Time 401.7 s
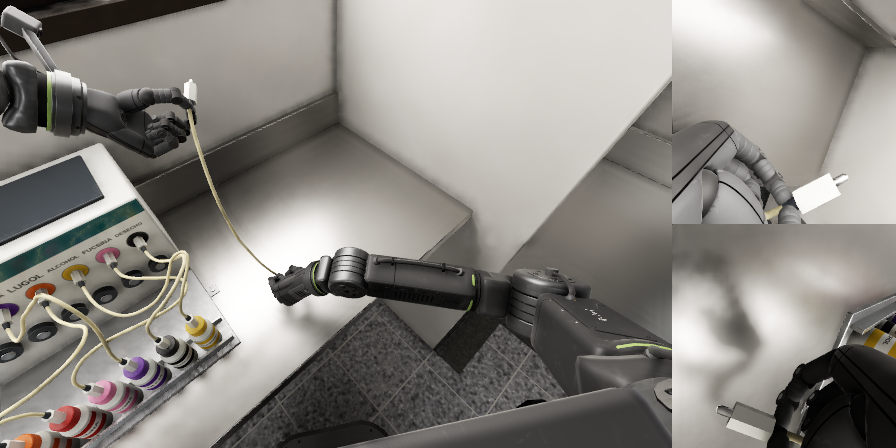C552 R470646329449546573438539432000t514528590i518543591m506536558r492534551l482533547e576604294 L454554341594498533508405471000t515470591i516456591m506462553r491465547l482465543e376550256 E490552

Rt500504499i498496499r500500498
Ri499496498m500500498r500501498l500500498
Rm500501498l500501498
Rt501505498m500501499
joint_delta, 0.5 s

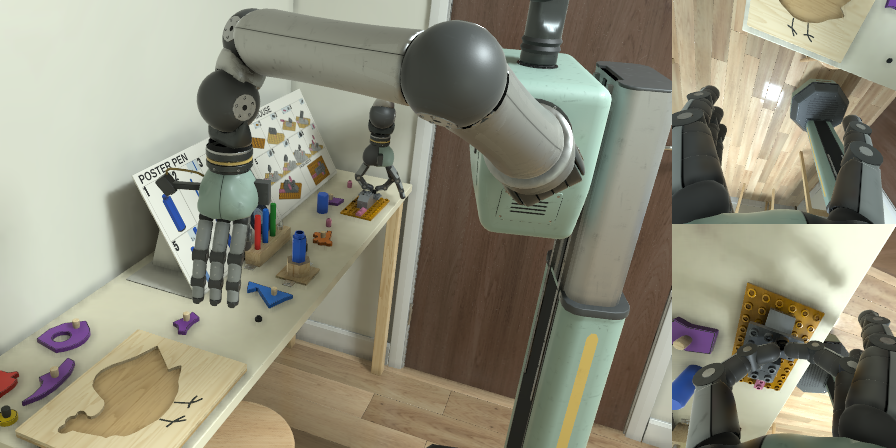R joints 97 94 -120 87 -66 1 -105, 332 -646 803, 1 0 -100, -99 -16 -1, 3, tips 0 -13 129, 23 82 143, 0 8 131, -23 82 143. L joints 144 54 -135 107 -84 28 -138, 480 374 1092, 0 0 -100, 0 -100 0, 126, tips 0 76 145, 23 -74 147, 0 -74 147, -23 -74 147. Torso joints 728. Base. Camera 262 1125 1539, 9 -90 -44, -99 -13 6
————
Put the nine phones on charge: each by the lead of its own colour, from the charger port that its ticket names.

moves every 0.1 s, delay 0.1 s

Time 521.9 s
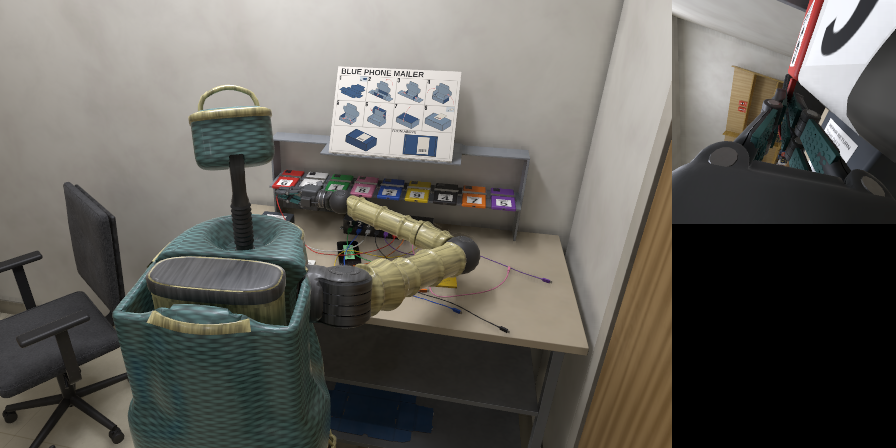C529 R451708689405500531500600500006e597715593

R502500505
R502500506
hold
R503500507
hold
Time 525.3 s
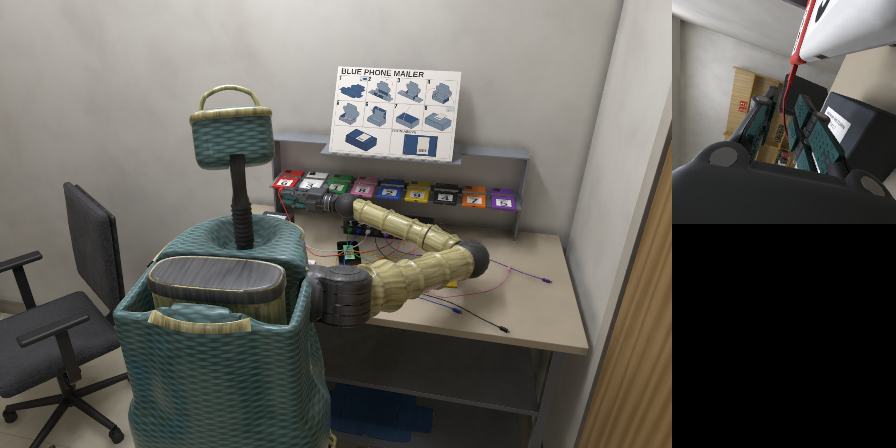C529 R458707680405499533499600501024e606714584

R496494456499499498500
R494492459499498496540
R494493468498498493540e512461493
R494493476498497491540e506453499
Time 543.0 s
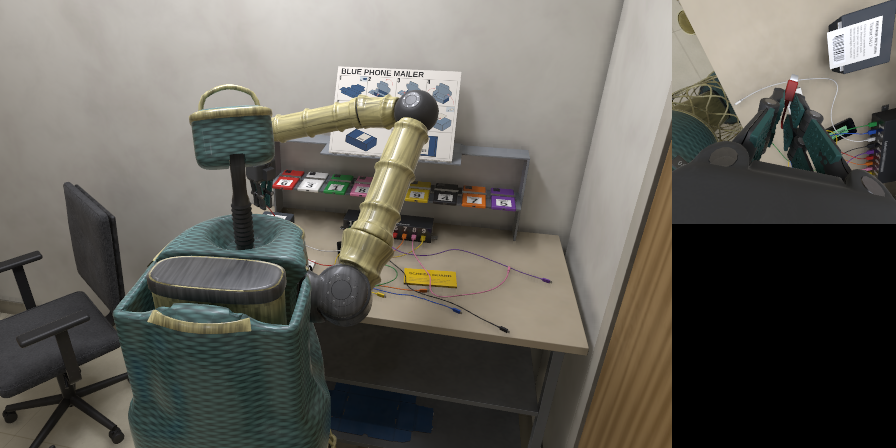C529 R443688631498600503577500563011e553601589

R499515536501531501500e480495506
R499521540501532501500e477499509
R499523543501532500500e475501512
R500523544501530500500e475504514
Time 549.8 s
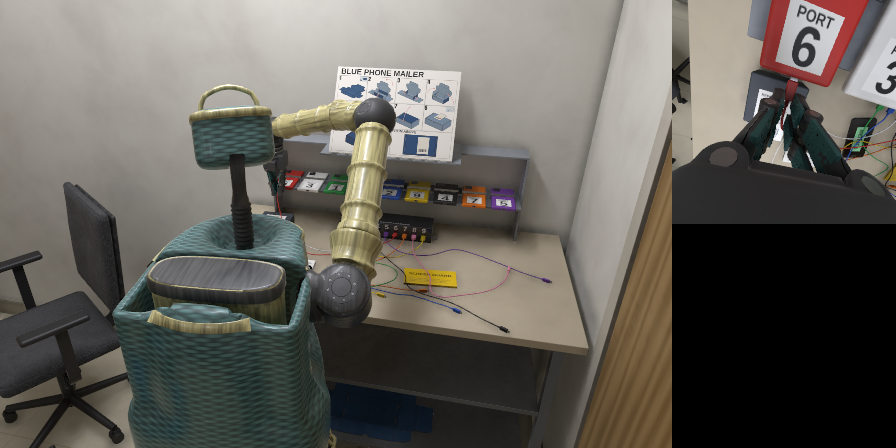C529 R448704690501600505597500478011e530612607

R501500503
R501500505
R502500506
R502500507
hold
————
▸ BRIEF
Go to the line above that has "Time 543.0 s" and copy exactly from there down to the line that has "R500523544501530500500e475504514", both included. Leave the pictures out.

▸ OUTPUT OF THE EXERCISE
Time 543.0 s
C529 R443688631498600503577500563011e553601589

R499515536501531501500e480495506
R499521540501532501500e477499509
R499523543501532500500e475501512
R500523544501530500500e475504514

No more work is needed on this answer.